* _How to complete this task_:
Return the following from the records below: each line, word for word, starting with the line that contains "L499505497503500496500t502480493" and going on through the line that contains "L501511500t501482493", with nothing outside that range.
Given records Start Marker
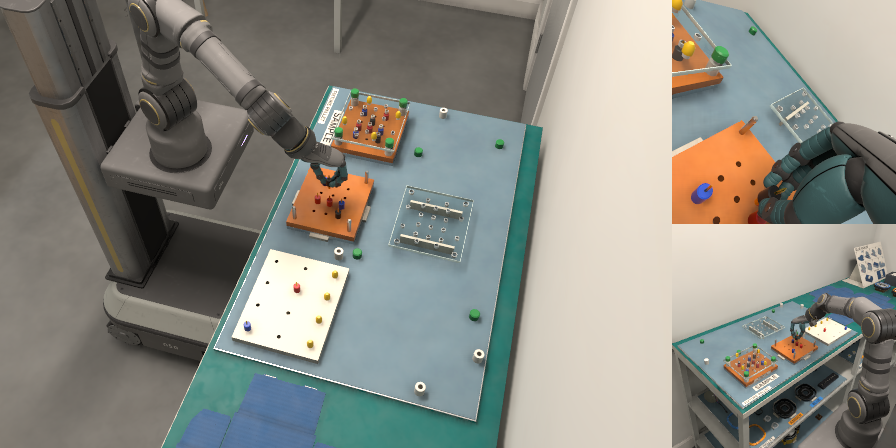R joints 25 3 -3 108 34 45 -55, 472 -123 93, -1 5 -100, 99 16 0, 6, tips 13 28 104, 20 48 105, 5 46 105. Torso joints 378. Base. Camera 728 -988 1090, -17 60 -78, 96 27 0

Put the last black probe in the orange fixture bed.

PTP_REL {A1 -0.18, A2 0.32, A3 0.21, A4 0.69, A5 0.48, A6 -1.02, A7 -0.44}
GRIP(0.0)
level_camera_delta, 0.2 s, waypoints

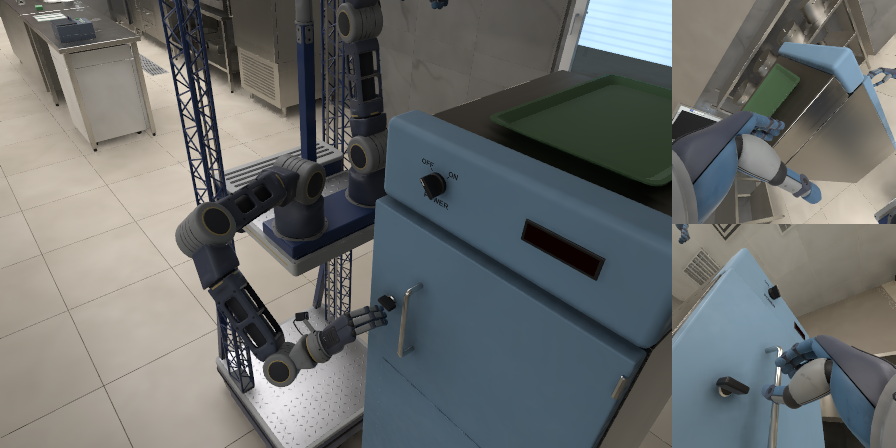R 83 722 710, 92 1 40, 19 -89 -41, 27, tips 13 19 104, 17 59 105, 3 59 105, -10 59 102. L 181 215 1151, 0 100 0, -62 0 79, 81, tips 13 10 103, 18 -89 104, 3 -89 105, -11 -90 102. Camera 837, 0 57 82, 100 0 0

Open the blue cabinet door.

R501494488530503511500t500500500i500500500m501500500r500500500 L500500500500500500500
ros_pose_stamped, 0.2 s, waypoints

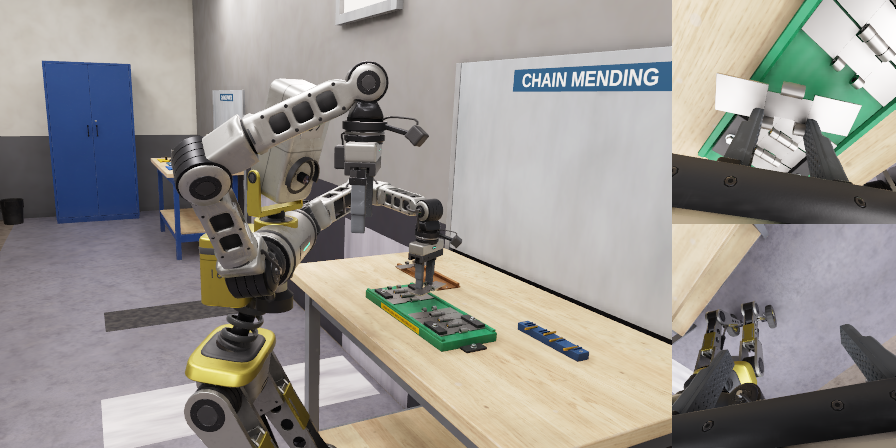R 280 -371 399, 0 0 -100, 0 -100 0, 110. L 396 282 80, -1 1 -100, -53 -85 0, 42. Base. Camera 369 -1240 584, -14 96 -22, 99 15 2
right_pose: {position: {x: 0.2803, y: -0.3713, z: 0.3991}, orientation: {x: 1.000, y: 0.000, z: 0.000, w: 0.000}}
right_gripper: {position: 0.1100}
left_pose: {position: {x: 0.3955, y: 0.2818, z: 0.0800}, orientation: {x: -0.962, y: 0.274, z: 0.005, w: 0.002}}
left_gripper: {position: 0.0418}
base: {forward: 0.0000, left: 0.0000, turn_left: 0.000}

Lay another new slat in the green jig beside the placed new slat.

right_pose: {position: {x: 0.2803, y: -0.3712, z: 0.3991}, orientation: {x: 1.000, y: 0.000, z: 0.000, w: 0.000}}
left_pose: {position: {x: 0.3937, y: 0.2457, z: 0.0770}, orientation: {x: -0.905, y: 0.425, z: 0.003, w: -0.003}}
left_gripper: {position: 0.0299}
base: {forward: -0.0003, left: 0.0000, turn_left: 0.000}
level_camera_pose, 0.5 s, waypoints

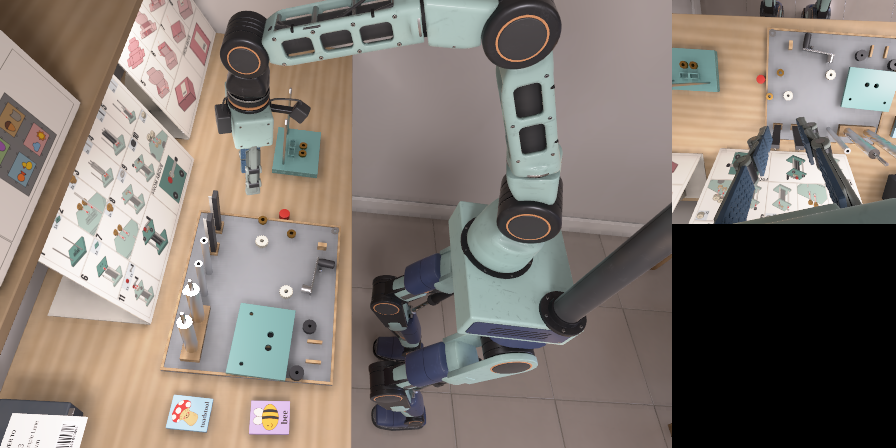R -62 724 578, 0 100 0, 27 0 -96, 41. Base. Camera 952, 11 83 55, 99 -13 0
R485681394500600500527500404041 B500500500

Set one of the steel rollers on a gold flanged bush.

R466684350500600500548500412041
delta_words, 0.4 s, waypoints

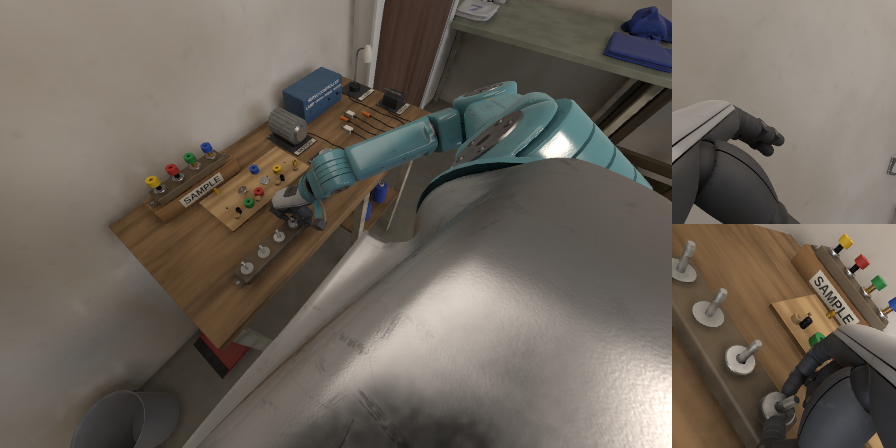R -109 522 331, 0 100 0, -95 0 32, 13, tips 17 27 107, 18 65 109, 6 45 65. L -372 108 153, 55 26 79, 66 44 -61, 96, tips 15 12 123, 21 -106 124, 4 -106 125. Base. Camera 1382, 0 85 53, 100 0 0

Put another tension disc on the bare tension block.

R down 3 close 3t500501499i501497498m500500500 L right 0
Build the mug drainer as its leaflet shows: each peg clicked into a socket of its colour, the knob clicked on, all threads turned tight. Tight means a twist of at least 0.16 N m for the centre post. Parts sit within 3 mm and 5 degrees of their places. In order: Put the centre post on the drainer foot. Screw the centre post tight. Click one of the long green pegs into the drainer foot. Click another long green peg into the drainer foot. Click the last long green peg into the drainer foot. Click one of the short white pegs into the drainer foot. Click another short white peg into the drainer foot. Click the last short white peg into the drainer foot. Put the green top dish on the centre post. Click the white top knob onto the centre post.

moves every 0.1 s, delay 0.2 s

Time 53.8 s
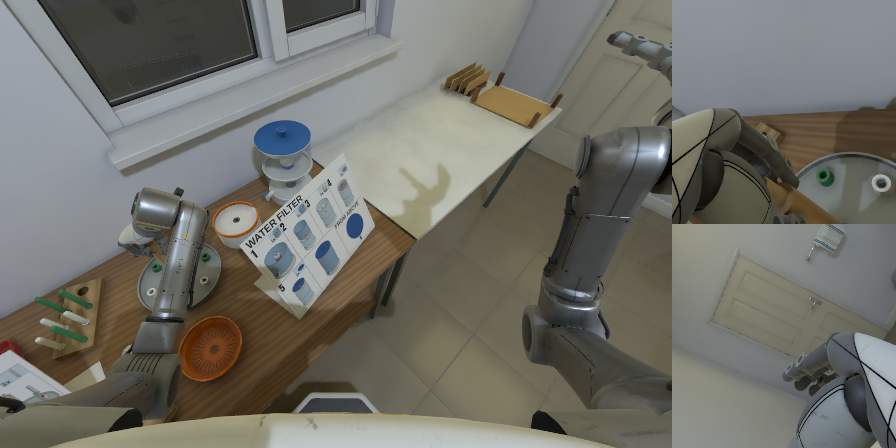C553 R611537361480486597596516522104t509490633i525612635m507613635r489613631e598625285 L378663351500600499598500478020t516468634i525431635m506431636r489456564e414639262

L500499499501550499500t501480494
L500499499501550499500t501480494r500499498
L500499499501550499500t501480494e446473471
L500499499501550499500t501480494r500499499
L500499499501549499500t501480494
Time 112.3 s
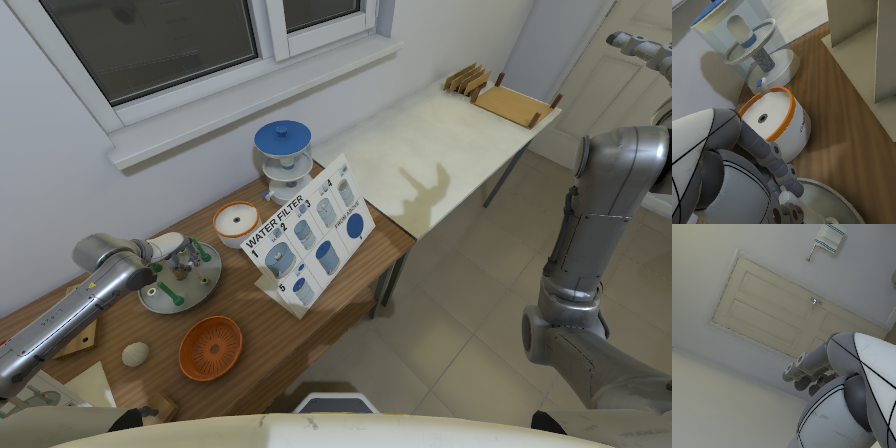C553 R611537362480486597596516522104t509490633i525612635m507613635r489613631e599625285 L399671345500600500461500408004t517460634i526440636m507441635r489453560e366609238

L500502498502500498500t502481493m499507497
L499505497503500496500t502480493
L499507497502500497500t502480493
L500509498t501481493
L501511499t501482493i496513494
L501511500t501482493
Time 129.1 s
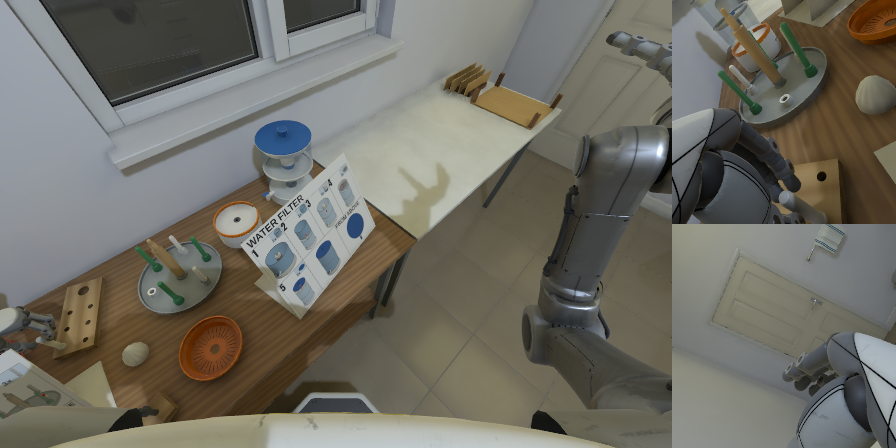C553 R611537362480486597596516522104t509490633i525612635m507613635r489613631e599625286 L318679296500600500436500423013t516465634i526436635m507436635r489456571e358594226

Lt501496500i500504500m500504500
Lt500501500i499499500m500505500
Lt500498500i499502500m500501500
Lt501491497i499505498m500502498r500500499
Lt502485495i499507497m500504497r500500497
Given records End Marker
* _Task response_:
L499505497503500496500t502480493
L499507497502500497500t502480493
L500509498t501481493
L501511499t501482493i496513494
L501511500t501482493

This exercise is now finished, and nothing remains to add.